There is a new engine that the engineers at Jeep have put in to the mix this year that being a four-cylinder inline direct injected turbocharged version that is good for 270 horsepower, just one less than that of the V-6 that our test ride came with. The smaller engine however puts forth much more torque at 295 ft.-lbs. compared to the 239 of the V-6 model.

Having tested the smaller motor previously it was hard for us to see much difference. Coupled with the nine-speed transmission that seamlessly slides through the gears on pavement is the ability for the driver to choose from six different terrain settings: Auto, Snow, Sport, Sand/Mud and Rock.

Of course it would not be a Jeep without a crawl control of up to a 51.2:1 ratio, in essence this will keep the SUV at under 1 mile per hour when going down or up a steep incline, doing all the work to get over pretty much any terrain. Many of the places we would take this new Cherokee we would never dream of taking any other competitor in this same category.

The best part of the Cherokee is that is has much better on-road manners than that of a true Wrangler, especially if a soft top is involved. On a pure comfort side, we would put the limited version we drove up against any of the competition, which is great for families and even empty nesters like ourselves where comfort is a major concern. However being able to tackle most of the trails in Moab did have its own appeal to us, even if we never went off road to the extreme, just knowing our SUV had the ability would play a part in our decision making.

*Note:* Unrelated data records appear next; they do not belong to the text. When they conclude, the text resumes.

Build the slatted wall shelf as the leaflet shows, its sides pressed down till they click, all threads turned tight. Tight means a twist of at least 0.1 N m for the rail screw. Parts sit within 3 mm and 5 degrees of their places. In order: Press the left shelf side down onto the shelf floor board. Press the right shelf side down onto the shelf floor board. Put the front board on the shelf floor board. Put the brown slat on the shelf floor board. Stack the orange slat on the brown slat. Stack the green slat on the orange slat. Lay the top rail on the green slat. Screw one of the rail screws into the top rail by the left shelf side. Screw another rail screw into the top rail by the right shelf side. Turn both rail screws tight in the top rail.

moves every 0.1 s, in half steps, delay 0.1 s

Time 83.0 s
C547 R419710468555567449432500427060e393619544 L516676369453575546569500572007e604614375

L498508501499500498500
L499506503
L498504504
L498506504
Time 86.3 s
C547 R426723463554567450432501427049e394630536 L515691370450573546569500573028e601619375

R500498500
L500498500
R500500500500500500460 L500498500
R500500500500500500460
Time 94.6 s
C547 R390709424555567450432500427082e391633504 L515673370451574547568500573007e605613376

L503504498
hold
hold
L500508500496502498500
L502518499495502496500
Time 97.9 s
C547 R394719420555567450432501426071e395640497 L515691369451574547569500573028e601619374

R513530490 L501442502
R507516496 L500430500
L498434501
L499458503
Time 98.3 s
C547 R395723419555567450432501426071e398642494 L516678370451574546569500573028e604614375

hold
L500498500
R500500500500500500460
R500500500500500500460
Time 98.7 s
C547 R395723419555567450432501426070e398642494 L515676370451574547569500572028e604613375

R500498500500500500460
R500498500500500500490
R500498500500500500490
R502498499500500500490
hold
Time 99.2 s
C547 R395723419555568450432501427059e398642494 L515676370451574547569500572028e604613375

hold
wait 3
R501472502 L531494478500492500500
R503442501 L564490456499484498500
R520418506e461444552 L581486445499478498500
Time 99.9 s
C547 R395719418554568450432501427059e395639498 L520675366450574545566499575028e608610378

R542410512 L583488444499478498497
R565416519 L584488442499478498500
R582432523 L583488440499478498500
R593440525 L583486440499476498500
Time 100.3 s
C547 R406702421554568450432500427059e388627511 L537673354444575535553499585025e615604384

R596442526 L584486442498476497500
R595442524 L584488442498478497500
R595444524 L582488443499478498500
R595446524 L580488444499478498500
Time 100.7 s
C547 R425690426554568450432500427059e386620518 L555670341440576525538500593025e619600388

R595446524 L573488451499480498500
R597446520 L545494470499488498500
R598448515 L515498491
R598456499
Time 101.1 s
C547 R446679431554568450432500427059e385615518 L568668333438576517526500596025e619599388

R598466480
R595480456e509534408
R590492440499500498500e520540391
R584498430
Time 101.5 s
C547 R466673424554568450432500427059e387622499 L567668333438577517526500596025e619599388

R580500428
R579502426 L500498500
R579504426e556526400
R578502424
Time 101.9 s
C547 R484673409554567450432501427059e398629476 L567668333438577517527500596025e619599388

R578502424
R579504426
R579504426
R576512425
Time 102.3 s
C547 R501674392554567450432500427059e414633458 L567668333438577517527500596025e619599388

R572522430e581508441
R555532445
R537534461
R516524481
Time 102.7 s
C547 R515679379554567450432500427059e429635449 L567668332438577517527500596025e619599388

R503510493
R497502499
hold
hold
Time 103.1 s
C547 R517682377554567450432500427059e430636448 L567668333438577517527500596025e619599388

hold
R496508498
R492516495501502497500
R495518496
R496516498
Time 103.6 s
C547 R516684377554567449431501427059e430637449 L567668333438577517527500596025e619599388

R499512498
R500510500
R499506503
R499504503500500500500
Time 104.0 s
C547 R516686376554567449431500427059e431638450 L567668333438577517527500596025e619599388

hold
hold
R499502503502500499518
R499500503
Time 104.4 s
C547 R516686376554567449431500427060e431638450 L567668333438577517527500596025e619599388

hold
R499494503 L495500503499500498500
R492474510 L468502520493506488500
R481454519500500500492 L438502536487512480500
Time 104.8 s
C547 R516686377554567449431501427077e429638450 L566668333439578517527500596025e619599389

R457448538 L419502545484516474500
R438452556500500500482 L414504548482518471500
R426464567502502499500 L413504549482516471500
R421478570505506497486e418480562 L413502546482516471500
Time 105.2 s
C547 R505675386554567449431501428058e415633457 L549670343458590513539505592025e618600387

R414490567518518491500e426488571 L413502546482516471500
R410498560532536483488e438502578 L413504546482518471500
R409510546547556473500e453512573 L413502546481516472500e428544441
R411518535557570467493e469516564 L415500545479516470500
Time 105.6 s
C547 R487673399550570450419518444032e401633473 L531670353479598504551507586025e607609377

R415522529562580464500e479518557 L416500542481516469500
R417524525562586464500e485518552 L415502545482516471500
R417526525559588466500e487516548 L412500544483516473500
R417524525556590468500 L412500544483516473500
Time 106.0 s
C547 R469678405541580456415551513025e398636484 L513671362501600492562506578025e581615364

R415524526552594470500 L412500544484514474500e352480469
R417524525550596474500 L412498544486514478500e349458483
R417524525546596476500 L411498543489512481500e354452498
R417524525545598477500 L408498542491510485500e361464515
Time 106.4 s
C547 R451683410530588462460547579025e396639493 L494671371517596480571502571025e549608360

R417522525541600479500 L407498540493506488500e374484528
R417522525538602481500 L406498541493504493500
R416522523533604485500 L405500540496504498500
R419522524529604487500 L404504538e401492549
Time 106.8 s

It was equipped with leather seating surfaces, which were both heated and cooled, along with a heated steering wheel, which we were able to take advantage of on some of the cool mornings. The new Uconnect 8.4-inch high definition touch screen that FCA is putting in its vehicles now is amazing and functions so well with pinch and zoom, it is just like having an iPad in the dashboard, with high definition using the backup camera displays crystal clear detail.

With the addition of a 7-inch LED screen between the speedometer and tachometer that is fully configurable, FCA has really hit a home run allowing any driver to give his own experience a very personal touch. Everything can also be run from the steering wheel controls or through voice functions.

Outside the Cherokee is still all Jeep with the same grill features holding true to the original Jeep look however with new LED headlamps and a sleek modern design, it exudes a luxurious element giving it a warmer feel with softer lines all around.

Apple CarPlay and Android Auto are now standard equipment in fact upon hooking up our phones part of the process included speaking with Siri to make sure she would work through the Cherokee’s speaker system.

The newly refreshed Cherokee is great to look at and even better to be behind the wheel. It would make a great addition to any family not matter what their age, in fact our son Landon and his wife have a 2016 Cherokee for an everyday driver. It works great and our 5-year-old grandson Jensen climbs in and out with ease and loves making the tailgate go up and down with the push button.

Base price: $34,445

Price as driven: $41,620

Craig and Deanne Conover have been test-driving vehicles for over eight years and have had the opportunity to drive many makes and models. They receive a new car each week for a weeklong test drive and adventure. They both love having the unique opportunity of trying out new cars. They reside in Springville, Utah.